Follow the Cert-Manager install instructions for in-depth instructions. I'm just going to share what I did.

Add helm repo

helm repo add jetstack https://charts.jetstack.io
helm repo update

Install

helm install cert-manager jetstack/cert-manager \
--namespace cert-manager \
--create-namespace \
--version v1.6.1 \
--set installCRDs=true

Use kubectl get pods -n cert-manager to verify the pods are running before moving on

Install Rancher

Again, you can follow the instructions on the Rancher website if you want more in-depth discussion on what is going on. I'm just going to share what I did.

Add helm repo

helm repo add rancher-stable https://releases.rancher.com/server-charts/stable
helm repo update

Create namespace

kubectl create ns cattle-system

Install

helm install rancher rancher-stable/rancher \
--namespace cattle-system \
--set hostname=<your hostname> \
--set bootstrapPassword=admin \
--set ingress.tls.source=letsEncrypt \
--set letsEncrypt.email=<your email> \
--set rancherImageTag=v2.6.2-linux-arm64

From here, this is where you have to start playing with things...

If you have kubens I'd recommend switching context now. If not, you'll want to make sure you're adding the -n cattle-system flag to your kubectl commands in the rest of this post.

kubens cattle-system

Check for an issuer

kubectl get issuer

You should see

You'll want to edit that Issuer to use the dns01 challenge. Here is an example of what I did for the DigitalOcean networking.
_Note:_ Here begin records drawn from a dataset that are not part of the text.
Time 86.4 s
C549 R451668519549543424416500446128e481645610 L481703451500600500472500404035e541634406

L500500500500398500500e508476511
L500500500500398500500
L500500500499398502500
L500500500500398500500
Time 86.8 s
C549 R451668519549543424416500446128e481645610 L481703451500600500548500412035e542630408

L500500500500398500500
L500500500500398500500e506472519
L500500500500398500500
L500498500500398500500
Create secret in the namespace

Secret file

apiVersion: v1
kind: Secret
metadata:
  name: digitalocean-dns <- This can be whatever you want to name it
data:
  access-token: "<base64 encoded secret>"
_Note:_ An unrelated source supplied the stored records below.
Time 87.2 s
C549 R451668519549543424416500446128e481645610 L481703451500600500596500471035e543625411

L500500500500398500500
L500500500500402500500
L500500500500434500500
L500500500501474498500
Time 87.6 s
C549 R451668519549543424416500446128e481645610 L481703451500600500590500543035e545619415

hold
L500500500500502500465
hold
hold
Save the above into a file and then create it on the cluster

kubectl create -f <path/to/secret-file.yaml>

Edit Issuer

I used kubectl edit issuer rancher

apiVersion: v1
items:
- apiVersion: cert-manager.io/v1
  kind: Issuer
  metadata:
    annotations:
      meta.helm.sh/release-name: rancher
      meta.helm.sh/release-namespace: cattle-system
    creationTimestamp: "2021-12-31T03:56:49Z"
    generation: 2
    labels:
      app: rancher
      app.kubernetes.io/managed-by: Helm
      chart: rancher-2.6.3
      heritage: Helm
      release: rancher
    name: rancher
    namespace: cattle-system
    resourceVersion: "45795"
    uid: <uid>
  spec:
    acme:
      email: [redacted]
      preferredChain: ""
      privateKeySecretRef:
        name: letsencrypt-production
      server: https://acme-v02.api.letsencrypt.org/directory
      solvers:
      - dns01:   <== REMOVE http01 and replace with dns01 solver
          digitalocean:
            tokenSecretRef:
              key: access-token
              name: digitalocean-dns

From there, you should only need to find the name of the certificate using kubectl get certificate and then delete it using kubectl delete certificate <name>. Once you delete it, cert-manager will create a new certificate and certificate request and you'll be able to access your rancher portal by using the hostname you used the path /dashboard/?setup=<bootstrap password used>

Conclusion

So, what did we do?

We edited the rancher certificate issuer to use an ACME DNS01 solver instead of the default HTTP01 solver. Rancher only runs with HTTPS mode so we have to find a way to prove to Lets Encrypt that we control the domain we claim to control. I have DigitalOcean configured to handle the external DNS for my domain. Because of that, I was able to pass an access token to Cert Manager so they can create the TXT records needed to prove I own the domain. You should be able to use any of the setup method described in the DNS01 section of the ACME Cert-Manager docs.